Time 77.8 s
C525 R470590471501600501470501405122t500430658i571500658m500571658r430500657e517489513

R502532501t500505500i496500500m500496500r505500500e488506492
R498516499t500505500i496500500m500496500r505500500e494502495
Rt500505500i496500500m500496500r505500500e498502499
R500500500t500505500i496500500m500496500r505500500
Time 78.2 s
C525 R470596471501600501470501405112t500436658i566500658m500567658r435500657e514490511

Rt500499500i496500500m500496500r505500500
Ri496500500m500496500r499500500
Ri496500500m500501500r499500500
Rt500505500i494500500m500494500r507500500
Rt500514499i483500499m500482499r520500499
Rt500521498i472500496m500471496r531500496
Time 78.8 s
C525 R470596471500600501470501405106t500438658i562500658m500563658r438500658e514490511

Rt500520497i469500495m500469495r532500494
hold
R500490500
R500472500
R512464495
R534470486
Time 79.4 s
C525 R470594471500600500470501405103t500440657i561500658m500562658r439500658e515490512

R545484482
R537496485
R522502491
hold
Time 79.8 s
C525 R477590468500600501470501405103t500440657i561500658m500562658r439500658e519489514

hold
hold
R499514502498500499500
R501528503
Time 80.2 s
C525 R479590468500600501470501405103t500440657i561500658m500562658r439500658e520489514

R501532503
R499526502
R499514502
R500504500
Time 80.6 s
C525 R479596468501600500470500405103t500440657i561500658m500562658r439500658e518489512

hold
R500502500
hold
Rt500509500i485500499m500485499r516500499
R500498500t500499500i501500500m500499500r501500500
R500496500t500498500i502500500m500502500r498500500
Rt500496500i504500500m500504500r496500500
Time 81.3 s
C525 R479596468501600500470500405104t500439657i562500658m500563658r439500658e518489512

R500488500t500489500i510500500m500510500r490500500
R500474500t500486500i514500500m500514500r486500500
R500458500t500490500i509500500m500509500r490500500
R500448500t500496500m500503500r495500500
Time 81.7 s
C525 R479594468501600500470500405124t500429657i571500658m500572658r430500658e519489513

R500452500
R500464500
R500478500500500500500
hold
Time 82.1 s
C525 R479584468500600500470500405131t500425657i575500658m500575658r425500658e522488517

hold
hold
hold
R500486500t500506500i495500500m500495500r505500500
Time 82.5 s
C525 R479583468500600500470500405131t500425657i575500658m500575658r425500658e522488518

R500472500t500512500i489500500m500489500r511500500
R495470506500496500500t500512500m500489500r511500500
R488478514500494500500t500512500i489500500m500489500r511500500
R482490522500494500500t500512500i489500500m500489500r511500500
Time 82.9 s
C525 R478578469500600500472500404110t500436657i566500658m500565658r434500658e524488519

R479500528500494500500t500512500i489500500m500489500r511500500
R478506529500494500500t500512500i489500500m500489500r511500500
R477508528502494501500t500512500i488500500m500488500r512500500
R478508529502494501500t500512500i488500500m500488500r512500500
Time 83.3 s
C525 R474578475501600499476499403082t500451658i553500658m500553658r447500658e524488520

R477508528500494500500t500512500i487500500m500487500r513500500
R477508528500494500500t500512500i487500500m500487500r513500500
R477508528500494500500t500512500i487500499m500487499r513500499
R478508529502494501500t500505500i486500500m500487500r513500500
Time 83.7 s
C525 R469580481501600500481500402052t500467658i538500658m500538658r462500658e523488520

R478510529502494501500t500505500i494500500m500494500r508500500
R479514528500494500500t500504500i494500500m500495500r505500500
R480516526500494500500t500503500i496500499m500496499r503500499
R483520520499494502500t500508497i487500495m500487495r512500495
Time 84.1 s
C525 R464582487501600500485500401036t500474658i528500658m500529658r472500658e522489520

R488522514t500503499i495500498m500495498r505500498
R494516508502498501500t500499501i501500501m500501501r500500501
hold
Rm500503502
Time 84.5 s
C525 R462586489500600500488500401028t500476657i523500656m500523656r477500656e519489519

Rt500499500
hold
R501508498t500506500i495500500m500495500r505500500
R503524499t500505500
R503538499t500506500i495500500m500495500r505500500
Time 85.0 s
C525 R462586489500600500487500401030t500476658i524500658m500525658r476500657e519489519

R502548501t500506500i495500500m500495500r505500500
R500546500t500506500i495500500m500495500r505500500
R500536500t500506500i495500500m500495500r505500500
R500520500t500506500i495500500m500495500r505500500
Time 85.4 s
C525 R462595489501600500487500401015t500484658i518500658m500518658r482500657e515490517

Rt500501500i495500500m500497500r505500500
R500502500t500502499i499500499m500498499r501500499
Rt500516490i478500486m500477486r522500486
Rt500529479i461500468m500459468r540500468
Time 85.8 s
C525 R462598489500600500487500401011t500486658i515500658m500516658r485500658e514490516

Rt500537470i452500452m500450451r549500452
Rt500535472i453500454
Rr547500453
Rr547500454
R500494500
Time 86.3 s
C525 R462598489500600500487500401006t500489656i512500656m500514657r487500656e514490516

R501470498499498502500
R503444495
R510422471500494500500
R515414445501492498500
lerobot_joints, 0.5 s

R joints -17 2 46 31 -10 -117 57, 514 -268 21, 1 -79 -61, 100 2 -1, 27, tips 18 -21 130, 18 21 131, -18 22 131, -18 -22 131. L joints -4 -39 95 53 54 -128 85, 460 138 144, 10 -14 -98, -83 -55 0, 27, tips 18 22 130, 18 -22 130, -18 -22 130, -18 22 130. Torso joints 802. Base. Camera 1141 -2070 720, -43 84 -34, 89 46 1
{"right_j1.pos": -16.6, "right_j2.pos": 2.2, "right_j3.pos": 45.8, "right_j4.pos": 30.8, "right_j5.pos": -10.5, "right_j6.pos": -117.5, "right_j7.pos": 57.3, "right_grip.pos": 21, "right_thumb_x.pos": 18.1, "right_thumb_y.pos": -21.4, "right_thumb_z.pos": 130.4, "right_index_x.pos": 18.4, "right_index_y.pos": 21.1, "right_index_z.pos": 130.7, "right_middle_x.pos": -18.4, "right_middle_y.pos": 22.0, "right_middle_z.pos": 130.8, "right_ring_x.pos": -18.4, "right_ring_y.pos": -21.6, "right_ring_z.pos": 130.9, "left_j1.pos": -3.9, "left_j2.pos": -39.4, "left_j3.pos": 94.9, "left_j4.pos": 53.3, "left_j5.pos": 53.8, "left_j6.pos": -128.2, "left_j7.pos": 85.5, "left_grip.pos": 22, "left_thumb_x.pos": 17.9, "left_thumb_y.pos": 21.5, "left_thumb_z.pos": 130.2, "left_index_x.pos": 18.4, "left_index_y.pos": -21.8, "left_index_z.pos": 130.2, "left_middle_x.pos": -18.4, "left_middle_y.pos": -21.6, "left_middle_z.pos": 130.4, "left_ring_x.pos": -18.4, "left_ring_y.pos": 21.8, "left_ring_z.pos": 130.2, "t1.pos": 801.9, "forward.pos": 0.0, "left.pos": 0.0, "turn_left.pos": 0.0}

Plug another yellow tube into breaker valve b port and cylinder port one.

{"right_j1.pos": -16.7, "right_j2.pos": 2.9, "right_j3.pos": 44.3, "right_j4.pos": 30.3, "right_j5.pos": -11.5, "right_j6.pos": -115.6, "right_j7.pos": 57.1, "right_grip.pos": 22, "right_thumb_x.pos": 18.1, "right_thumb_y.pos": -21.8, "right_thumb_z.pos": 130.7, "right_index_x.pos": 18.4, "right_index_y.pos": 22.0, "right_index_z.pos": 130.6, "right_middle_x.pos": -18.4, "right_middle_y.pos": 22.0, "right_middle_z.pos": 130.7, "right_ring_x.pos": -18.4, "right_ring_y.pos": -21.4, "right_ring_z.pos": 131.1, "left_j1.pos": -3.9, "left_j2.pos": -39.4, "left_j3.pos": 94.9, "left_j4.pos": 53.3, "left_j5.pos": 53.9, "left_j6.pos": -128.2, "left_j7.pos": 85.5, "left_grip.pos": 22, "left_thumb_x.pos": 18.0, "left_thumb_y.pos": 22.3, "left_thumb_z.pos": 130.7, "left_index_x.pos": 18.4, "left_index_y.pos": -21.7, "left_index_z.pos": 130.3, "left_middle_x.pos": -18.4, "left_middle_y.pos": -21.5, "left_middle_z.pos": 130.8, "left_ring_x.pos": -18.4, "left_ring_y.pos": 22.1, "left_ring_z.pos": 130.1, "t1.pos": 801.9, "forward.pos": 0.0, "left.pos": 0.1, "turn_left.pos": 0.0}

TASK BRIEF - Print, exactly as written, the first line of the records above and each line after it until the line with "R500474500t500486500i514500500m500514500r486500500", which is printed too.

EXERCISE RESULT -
Time 77.8 s
C525 R470590471501600501470501405122t500430658i571500658m500571658r430500657e517489513

R502532501t500505500i496500500m500496500r505500500e488506492
R498516499t500505500i496500500m500496500r505500500e494502495
Rt500505500i496500500m500496500r505500500e498502499
R500500500t500505500i496500500m500496500r505500500
Time 78.2 s
C525 R470596471501600501470501405112t500436658i566500658m500567658r435500657e514490511

Rt500499500i496500500m500496500r505500500
Ri496500500m500496500r499500500
Ri496500500m500501500r499500500
Rt500505500i494500500m500494500r507500500
Rt500514499i483500499m500482499r520500499
Rt500521498i472500496m500471496r531500496
Time 78.8 s
C525 R470596471500600501470501405106t500438658i562500658m500563658r438500658e514490511

Rt500520497i469500495m500469495r532500494
hold
R500490500
R500472500
R512464495
R534470486
Time 79.4 s
C525 R470594471500600500470501405103t500440657i561500658m500562658r439500658e515490512

R545484482
R537496485
R522502491
hold
Time 79.8 s
C525 R477590468500600501470501405103t500440657i561500658m500562658r439500658e519489514

hold
hold
R499514502498500499500
R501528503
Time 80.2 s
C525 R479590468500600501470501405103t500440657i561500658m500562658r439500658e520489514

R501532503
R499526502
R499514502
R500504500
Time 80.6 s
C525 R479596468501600500470500405103t500440657i561500658m500562658r439500658e518489512

hold
R500502500
hold
Rt500509500i485500499m500485499r516500499
R500498500t500499500i501500500m500499500r501500500
R500496500t500498500i502500500m500502500r498500500
Rt500496500i504500500m500504500r496500500
Time 81.3 s
C525 R479596468501600500470500405104t500439657i562500658m500563658r439500658e518489512

R500488500t500489500i510500500m500510500r490500500
R500474500t500486500i514500500m500514500r486500500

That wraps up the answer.